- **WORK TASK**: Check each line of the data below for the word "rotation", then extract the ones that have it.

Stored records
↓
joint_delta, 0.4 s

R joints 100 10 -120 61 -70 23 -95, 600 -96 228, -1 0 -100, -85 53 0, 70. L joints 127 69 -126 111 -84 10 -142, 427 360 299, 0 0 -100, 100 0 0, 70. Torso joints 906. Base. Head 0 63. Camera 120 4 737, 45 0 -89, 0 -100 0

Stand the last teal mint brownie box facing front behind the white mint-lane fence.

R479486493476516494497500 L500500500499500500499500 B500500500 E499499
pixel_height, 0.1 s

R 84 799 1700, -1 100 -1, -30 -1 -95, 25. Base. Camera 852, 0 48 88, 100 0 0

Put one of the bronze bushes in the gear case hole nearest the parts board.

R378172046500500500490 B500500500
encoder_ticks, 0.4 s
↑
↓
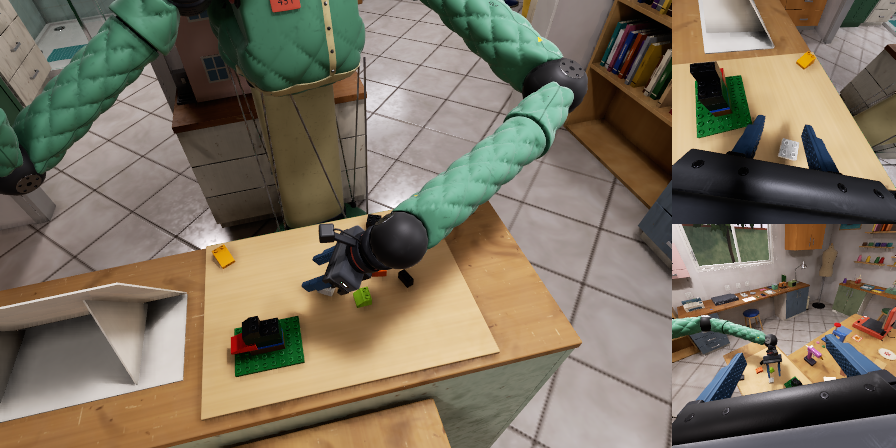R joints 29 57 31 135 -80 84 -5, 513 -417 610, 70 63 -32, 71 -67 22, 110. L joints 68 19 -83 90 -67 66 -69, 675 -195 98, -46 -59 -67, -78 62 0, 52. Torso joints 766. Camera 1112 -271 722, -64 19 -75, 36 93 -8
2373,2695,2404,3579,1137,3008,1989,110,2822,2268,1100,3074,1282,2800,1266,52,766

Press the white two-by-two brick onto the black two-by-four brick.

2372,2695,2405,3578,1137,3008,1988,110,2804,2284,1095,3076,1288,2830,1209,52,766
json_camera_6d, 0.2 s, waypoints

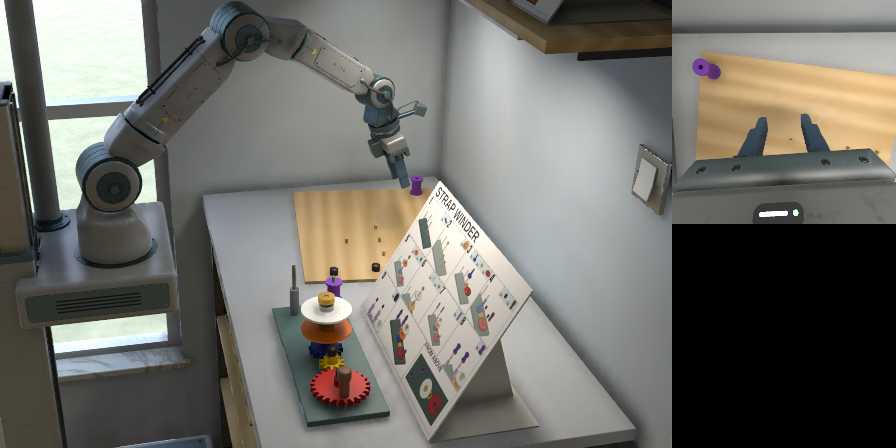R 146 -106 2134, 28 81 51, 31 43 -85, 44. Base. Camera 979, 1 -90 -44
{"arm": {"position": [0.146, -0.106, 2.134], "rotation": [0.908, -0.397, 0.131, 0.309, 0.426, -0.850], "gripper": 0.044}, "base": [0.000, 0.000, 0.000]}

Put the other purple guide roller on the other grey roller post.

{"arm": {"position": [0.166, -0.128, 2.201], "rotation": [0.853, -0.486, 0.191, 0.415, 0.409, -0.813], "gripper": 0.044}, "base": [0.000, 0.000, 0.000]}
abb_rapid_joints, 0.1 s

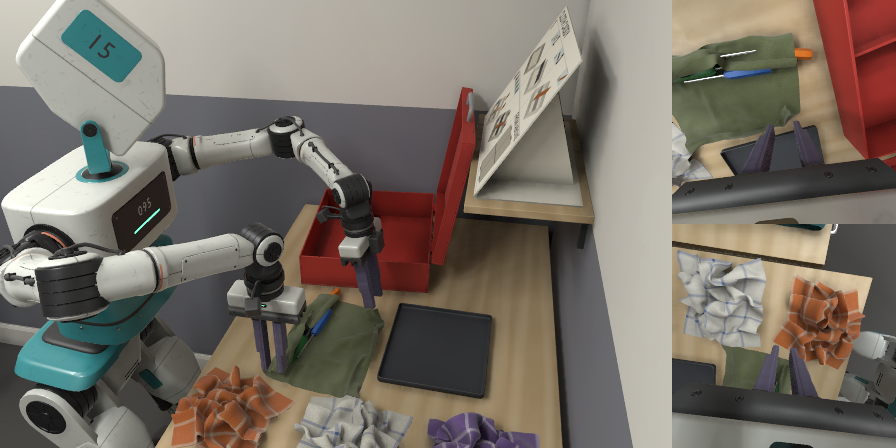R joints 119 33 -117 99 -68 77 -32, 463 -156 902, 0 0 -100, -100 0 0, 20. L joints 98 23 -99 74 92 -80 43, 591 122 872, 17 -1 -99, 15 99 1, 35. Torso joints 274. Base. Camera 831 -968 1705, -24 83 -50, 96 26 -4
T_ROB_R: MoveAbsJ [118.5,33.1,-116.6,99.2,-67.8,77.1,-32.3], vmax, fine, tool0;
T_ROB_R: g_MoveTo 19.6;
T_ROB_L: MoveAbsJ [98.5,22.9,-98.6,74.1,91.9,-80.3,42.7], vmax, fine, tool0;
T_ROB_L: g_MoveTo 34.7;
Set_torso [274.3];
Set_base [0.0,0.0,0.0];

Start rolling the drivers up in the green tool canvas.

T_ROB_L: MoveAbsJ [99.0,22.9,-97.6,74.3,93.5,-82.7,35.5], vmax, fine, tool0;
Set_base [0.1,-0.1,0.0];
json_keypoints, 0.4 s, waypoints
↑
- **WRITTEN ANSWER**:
{"arm": {"position": [0.146, -0.106, 2.134], "rotation": [0.908, -0.397, 0.131, 0.309, 0.426, -0.850], "gripper": 0.044}, "base": [0.000, 0.000, 0.000]}
{"arm": {"position": [0.166, -0.128, 2.201], "rotation": [0.853, -0.486, 0.191, 0.415, 0.409, -0.813], "gripper": 0.044}, "base": [0.000, 0.000, 0.000]}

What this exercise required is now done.